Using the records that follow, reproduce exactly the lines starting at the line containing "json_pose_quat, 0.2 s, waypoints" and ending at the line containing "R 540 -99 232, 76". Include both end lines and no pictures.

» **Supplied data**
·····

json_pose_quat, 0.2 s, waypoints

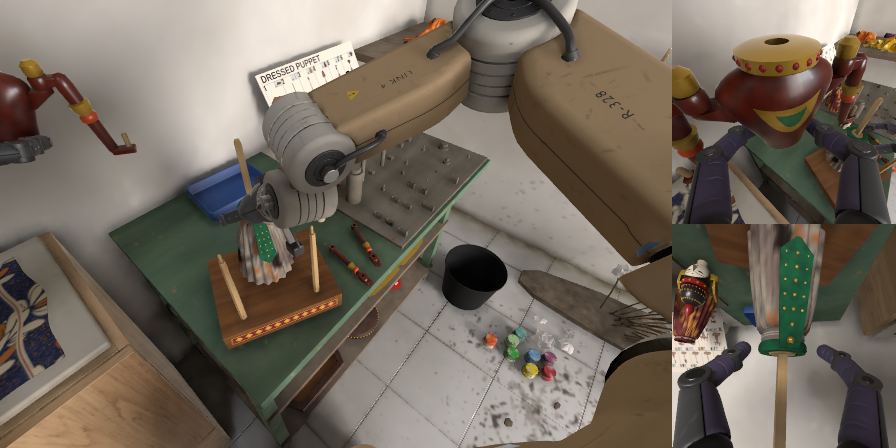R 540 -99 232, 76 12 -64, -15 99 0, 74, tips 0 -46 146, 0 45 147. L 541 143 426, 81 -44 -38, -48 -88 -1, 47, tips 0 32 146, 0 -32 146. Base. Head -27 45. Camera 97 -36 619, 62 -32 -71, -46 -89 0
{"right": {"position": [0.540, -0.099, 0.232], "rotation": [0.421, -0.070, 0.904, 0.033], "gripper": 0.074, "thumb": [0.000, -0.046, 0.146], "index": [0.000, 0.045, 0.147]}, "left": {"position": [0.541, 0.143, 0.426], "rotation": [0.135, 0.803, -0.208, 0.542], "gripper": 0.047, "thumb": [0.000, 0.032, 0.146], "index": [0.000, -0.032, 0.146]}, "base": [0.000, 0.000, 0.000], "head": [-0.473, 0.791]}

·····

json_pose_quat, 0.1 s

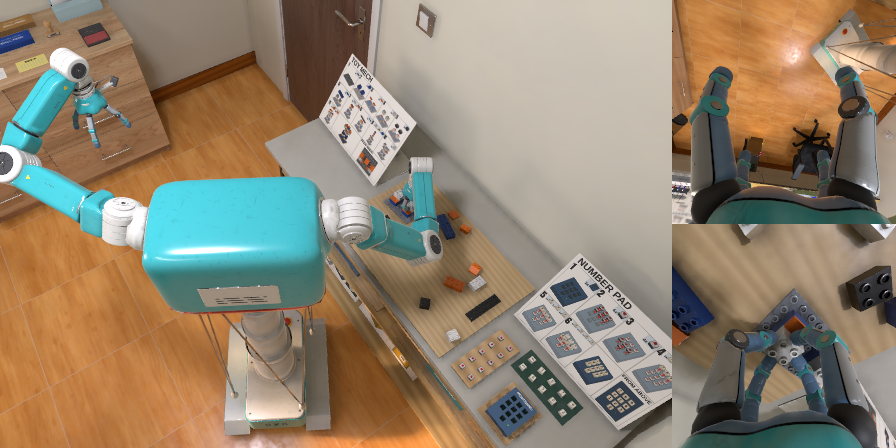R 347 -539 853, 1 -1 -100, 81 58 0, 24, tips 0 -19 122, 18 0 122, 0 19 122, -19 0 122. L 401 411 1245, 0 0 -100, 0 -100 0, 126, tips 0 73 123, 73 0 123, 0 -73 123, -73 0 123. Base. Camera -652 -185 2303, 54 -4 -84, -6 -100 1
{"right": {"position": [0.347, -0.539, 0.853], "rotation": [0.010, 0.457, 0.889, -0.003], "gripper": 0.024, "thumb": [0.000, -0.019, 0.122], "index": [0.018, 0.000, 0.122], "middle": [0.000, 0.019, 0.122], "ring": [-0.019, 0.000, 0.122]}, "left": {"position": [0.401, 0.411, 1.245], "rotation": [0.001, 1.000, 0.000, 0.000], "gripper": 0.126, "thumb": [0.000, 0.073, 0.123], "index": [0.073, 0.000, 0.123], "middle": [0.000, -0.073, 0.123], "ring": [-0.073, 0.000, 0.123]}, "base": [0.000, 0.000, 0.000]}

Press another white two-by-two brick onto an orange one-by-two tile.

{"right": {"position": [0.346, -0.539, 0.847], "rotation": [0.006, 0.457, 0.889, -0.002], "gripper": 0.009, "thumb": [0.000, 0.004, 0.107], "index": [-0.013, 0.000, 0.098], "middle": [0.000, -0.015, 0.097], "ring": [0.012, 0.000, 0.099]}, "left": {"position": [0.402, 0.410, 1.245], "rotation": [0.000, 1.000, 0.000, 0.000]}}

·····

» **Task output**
json_pose_quat, 0.2 s, waypoints

R 540 -99 232, 76 12 -64, -15 99 0, 74, tips 0 -46 146, 0 45 147. L 541 143 426, 81 -44 -38, -48 -88 -1, 47, tips 0 32 146, 0 -32 146. Base. Head -27 45. Camera 97 -36 619, 62 -32 -71, -46 -89 0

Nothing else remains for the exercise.